China warns of disasters from warming Tibet plateau01 Feb 2007 04:11:55 GMT
Source: Reuters
BEIJING, Feb 1 (Reuters) - Chinese scientists have warned that rising temperatures on
the Qinghai-Tibet plateau will melt glaciers, dry up major Chinese rivers and trigger
more droughts, sandstorms and desertification, state media reported on Thursday.

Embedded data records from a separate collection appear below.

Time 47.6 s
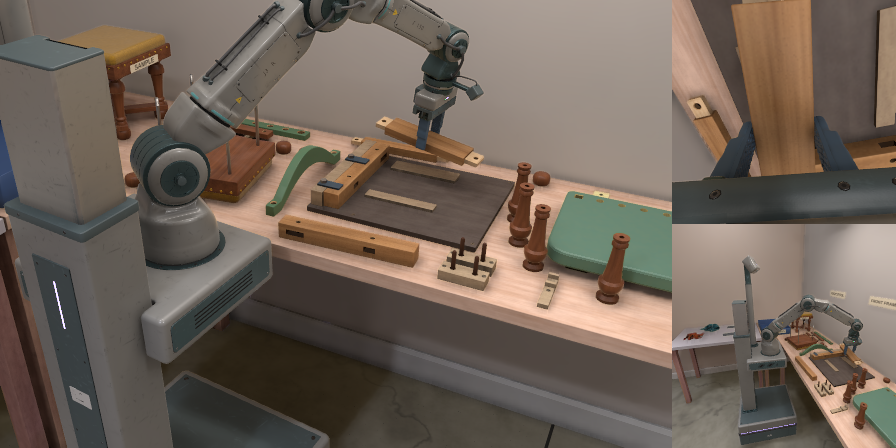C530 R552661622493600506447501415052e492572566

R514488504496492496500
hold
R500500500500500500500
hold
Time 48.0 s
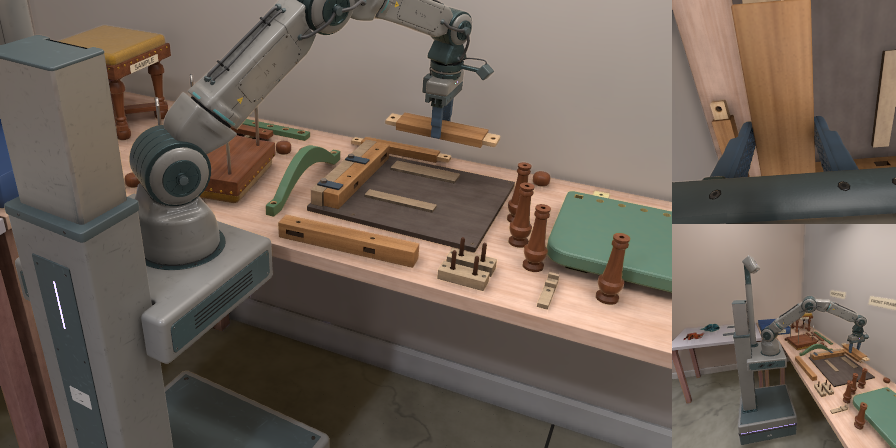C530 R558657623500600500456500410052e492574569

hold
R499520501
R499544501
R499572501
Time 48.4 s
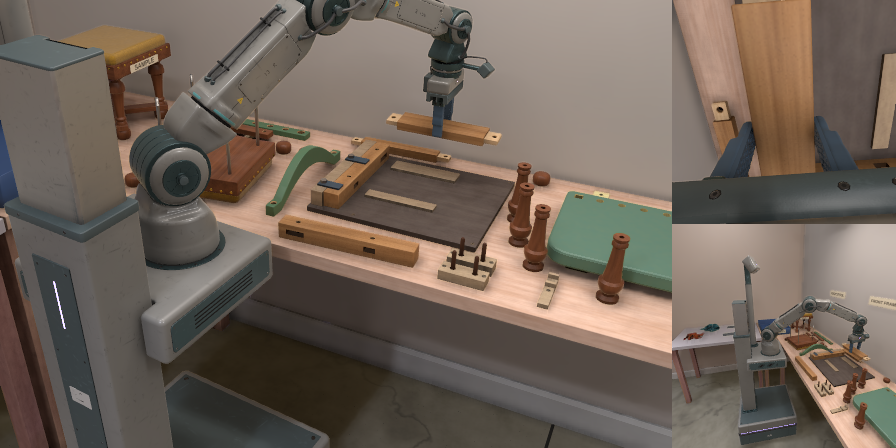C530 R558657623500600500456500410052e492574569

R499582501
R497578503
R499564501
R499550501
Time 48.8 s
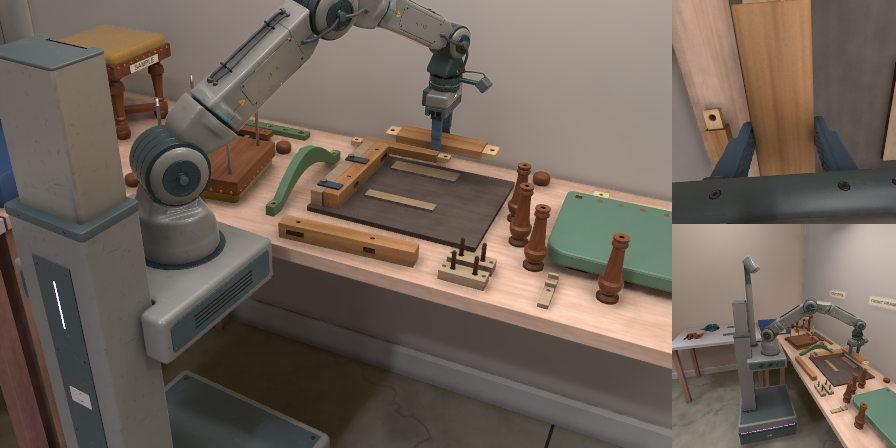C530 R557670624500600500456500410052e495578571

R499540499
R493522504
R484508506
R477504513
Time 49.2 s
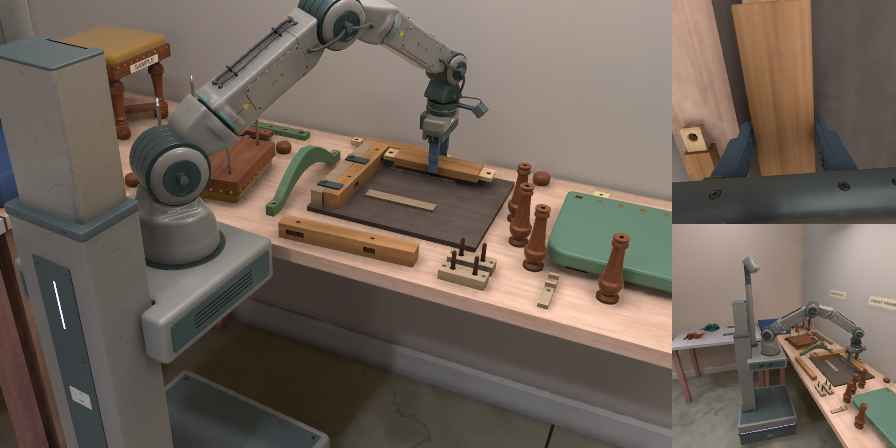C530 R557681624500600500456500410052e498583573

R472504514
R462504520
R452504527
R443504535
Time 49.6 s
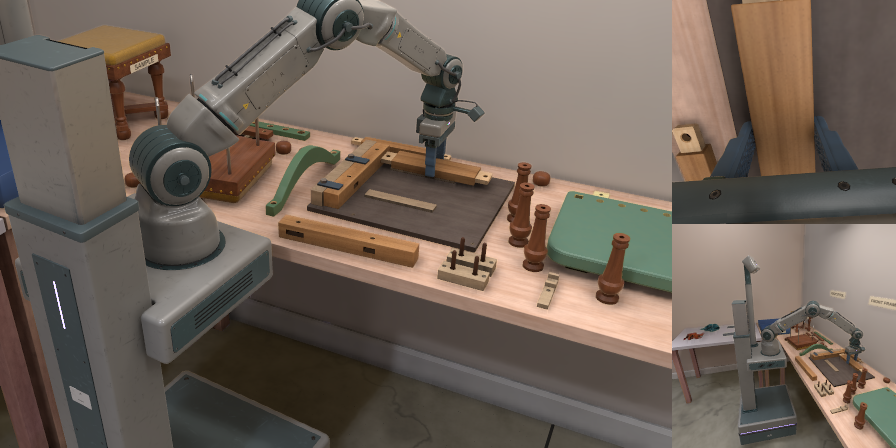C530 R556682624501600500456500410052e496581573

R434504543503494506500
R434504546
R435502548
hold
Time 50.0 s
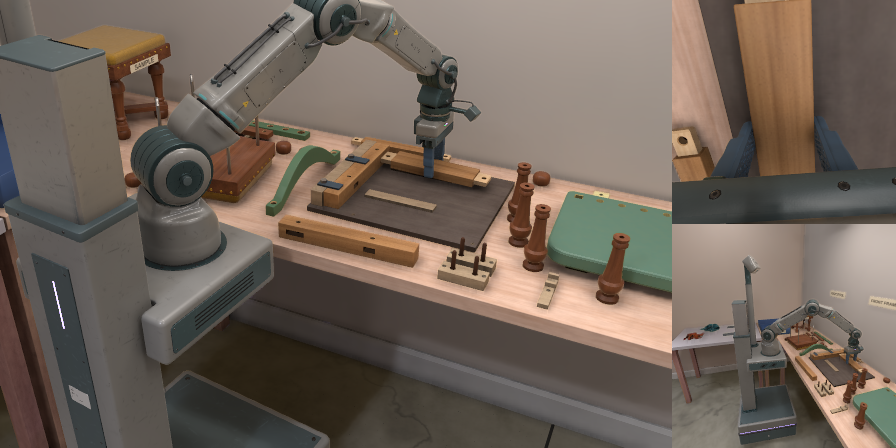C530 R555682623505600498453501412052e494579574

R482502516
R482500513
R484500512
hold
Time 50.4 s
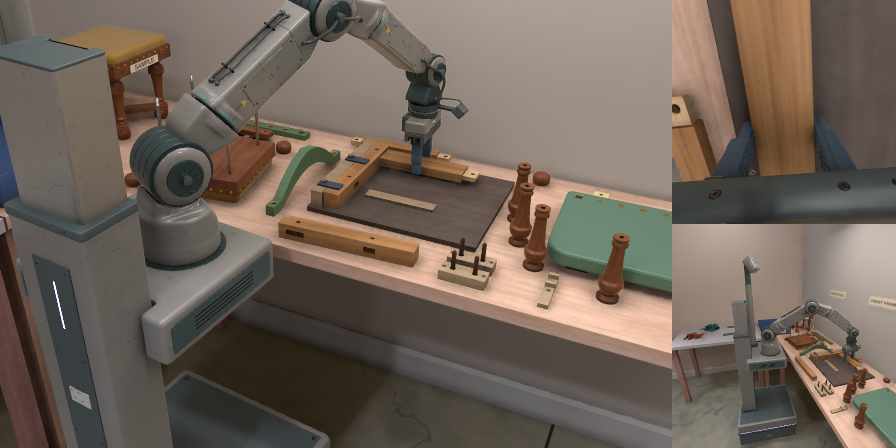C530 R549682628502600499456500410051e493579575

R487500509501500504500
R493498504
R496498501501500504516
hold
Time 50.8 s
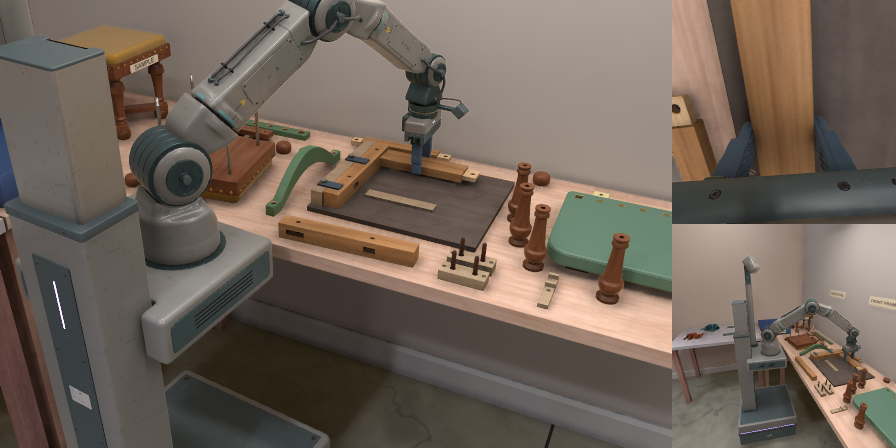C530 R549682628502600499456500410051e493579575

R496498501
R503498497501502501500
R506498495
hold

Temperatures on the plateau had risen 0.42 degrees Celsius (about 1 degree Fahrenheit)
each decade since the 1980s, the China Daily said, citing the Chinese Academy of
Meteorological Sciences, a government think-tank.
"One of the worst results of the rising temperature on the plateau could be an ultimate
change in the volume of water flowing into the Yangtze, the Yellow and other rivers
that originate in the mountainous region," the paper quoted Xu Xiangde, an academy
researcher, as saying.
-snip-The U.N. Development Programme has warned that melting glaciers, shrinking an average
131.4 square km annually over the last 30 years -- an area twice the size of metropolitan
Beijing -- according to the China Geological Survey Bureau, could disappear by 2100.
"Decades of research" had found that the plateau acted as a barometer for weather
conditions in other parts of China and the world, Xu said, with satellite data showing the
"strong movement of clouds" above the plateau in July 1998 to be linked to China's worst
floods in decades in the summer of that year.